Hello everyone, thank you so much for your explanations. This question had been confusing me for a long time. Thanks to the help from you and my friend Lingjia, I think I have understood it finally. And here is my summary. Please let me know if I make any mistake.
I think people who don't understand this question may have a similar thought as I did. When a peanut obstructs the airway, PAO2 in the distal alveoli decreases, so does PaO2. Why would it cause an increase in A-a gradient?
I think one way to think about it is that when there is an obstruction, there's no ventilation at all. We can simply regard the peanut as the dead end of the obstructed bronchus. In this case, if you wanna calculate the PAO2, it should be the pressure of oxygen proximal to the dead end, which is actually unchanged. However, when it comes to COPD and asthma, which are another 2 kinds of V/Q mismatch, this explanation does not fit these situations well.
A second way to put it is that during hypoventilation or at high altitude, the oxygen pressure anywhere inside of the whole lung decreases altogether. When it does not, for example, the alveolar PO2 decreases while the tracheal PO2 remains normal, consider it a V/Q mismatch.
Another way to think about it, similar to what Bakanoisha had mentioned, is that when there is an intrinsic problem of the lung, we choose V/Q mismatch.
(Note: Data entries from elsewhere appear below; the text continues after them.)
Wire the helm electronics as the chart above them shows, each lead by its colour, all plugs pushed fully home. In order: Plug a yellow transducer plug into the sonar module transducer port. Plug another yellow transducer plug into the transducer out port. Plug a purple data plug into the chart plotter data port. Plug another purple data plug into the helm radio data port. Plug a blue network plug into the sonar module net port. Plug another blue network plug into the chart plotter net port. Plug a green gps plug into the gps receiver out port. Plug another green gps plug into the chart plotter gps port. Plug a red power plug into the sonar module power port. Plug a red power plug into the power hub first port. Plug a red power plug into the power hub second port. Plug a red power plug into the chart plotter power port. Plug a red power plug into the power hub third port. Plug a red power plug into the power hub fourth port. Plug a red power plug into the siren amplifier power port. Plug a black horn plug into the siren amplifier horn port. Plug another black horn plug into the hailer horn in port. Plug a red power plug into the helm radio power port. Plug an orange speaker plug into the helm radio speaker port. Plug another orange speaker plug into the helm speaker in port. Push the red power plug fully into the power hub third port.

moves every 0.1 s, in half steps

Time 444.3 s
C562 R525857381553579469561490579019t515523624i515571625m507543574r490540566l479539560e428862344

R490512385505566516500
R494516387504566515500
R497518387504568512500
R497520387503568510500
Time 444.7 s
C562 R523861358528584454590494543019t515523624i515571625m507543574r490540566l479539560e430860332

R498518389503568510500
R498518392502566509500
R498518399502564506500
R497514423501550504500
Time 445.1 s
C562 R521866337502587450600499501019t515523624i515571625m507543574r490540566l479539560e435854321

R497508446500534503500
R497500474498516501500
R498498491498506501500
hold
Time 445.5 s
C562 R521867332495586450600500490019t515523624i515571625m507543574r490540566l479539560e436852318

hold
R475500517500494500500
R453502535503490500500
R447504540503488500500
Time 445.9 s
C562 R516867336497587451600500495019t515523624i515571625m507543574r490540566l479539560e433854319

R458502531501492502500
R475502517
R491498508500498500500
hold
I think the most confusing part of this whole thing, is the definition of PAO2, because, in both hypoventilation and some types of V/Q mismatch (eg. COPD), there is a decrease in the oxygen pressure in the alveoli, ie. PAO2. Then why would A-a gradient become different? Maybe when we do the calculation, we can regard PAO2 as the oxygen pressure in the trachea instead of the alveoli. Although it's not the correct definition, it helps us in this type of questions. For example, during hypoventilation, there's a weakness in breathing, so the PO2 in trachea would also decrease together with PaO2, resulting in an unchanged gradient. During peanut obstruction, COPD and asthma, the PO2 in the trachea is actually normal, since we still breathe in the air normally, if not more furiously. However, the PaO2 decreases. If we calculate the gradient between the trachea PO2 and PaO2, it will definitely increase.
Please let me know if I made any mistake so that I can stop misleading other people. Thank you again.